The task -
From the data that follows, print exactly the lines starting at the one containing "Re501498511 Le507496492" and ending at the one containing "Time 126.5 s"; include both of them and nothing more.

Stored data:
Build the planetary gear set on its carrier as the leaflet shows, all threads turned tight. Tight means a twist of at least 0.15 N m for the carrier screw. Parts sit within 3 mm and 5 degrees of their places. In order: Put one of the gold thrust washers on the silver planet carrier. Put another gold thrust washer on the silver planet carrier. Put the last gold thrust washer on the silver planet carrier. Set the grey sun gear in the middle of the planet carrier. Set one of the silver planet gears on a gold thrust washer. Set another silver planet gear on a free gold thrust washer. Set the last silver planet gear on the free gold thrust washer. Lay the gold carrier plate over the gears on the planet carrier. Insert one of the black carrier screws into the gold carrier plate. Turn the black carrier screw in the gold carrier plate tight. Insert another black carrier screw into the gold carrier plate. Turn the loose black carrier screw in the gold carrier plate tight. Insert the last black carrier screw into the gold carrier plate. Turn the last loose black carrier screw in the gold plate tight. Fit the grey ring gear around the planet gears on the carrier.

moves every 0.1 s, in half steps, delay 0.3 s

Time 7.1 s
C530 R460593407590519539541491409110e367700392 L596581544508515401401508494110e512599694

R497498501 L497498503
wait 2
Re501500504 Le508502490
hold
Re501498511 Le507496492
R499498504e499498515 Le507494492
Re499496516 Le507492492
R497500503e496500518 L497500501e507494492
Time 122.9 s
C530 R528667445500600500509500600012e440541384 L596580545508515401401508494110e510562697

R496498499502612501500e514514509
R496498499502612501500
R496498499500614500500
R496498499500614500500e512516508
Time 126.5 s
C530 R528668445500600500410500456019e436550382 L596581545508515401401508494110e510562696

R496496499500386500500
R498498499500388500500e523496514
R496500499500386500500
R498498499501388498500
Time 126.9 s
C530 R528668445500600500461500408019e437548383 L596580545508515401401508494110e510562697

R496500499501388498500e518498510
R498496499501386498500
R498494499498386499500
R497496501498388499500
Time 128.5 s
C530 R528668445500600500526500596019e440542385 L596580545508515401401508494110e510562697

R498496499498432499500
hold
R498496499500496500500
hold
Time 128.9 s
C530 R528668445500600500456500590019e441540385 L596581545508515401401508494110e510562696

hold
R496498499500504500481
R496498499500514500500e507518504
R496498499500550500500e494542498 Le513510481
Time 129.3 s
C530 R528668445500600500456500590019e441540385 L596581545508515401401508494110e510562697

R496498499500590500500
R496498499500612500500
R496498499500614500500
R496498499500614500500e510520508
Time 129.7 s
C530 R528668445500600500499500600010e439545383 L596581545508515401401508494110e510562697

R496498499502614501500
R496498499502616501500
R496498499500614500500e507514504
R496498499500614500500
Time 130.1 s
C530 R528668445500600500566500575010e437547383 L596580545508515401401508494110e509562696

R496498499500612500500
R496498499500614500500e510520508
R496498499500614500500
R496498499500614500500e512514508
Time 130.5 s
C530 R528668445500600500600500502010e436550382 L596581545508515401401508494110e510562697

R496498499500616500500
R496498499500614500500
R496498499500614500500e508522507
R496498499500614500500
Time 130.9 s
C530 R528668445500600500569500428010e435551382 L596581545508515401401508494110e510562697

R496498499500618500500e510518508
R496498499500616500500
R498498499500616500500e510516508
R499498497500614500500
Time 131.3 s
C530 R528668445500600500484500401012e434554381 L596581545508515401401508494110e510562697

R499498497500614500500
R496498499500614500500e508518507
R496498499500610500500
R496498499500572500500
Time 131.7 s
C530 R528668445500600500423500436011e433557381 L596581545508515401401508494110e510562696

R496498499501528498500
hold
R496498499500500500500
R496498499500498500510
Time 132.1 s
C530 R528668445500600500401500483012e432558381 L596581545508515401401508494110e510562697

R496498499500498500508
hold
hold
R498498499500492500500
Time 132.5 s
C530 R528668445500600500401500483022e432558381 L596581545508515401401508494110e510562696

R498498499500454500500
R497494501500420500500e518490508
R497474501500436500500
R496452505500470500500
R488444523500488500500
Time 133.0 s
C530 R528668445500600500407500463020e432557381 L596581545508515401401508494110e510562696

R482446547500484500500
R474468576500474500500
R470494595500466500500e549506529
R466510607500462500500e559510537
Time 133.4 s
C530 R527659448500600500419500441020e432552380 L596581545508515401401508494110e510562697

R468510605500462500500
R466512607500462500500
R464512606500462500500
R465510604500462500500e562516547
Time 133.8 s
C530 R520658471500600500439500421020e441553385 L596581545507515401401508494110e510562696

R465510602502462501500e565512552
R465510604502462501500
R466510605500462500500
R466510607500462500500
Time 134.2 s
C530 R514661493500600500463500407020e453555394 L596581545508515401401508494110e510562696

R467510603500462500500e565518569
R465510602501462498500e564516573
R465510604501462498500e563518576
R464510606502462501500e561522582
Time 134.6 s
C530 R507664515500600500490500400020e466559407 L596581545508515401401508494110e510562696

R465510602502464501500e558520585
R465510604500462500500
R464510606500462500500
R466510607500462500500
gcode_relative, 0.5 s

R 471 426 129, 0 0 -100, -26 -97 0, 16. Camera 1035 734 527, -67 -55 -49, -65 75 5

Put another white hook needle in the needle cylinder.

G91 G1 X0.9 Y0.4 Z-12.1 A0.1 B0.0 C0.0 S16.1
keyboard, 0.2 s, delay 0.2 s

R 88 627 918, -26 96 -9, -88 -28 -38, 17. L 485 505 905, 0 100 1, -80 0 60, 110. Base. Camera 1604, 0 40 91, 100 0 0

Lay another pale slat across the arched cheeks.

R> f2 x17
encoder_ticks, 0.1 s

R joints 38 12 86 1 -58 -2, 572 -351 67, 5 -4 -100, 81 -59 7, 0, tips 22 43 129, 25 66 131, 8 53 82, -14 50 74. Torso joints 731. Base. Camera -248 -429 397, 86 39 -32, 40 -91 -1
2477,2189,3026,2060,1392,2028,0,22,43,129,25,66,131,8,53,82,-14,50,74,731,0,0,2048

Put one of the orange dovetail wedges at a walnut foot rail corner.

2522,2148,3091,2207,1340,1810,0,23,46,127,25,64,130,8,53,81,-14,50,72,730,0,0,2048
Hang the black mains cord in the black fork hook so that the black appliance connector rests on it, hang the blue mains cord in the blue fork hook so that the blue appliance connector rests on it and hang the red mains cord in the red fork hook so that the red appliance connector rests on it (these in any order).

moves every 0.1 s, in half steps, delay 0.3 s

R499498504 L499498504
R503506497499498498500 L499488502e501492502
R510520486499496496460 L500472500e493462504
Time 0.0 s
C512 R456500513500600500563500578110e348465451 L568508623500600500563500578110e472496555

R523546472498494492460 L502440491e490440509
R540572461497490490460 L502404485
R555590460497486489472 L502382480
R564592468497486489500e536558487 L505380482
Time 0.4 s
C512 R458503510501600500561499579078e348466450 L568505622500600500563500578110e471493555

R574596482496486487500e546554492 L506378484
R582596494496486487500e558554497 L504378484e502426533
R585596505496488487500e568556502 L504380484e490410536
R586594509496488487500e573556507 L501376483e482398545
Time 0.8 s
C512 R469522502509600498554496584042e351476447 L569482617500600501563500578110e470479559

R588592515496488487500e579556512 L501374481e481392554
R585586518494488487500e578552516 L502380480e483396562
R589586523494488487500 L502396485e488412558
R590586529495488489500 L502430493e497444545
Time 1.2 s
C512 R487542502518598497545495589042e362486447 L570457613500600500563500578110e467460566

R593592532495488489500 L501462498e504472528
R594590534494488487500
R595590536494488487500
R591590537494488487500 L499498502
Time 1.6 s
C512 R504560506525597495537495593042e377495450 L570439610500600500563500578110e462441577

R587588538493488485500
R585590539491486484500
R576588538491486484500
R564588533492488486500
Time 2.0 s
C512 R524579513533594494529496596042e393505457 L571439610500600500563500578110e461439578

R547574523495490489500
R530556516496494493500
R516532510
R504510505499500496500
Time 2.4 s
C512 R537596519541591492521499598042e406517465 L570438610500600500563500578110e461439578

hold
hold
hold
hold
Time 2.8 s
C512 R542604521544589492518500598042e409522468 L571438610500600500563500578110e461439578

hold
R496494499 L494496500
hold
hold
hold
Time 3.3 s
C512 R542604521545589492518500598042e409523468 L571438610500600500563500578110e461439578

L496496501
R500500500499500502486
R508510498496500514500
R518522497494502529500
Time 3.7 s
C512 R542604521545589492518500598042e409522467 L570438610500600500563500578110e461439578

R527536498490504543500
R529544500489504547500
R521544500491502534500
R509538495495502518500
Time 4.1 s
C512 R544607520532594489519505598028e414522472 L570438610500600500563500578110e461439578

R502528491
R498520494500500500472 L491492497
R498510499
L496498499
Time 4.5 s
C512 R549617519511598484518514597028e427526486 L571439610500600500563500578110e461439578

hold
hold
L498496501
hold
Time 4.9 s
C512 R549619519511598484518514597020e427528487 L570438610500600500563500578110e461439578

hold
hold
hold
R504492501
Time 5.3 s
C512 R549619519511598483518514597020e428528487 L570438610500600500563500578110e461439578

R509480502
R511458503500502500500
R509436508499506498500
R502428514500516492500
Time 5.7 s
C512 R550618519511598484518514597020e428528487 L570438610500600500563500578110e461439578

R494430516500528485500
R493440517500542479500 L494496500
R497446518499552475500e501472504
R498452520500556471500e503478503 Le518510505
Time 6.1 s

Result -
Re501498511 Le507496492
R499498504e499498515 Le507494492
Re499496516 Le507492492
R497500503e496500518 L497500501e507494492
Time 122.9 s
C530 R528667445500600500509500600012e440541384 L596580545508515401401508494110e510562697

R496498499502612501500e514514509
R496498499502612501500
R496498499500614500500
R496498499500614500500e512516508
Time 126.5 s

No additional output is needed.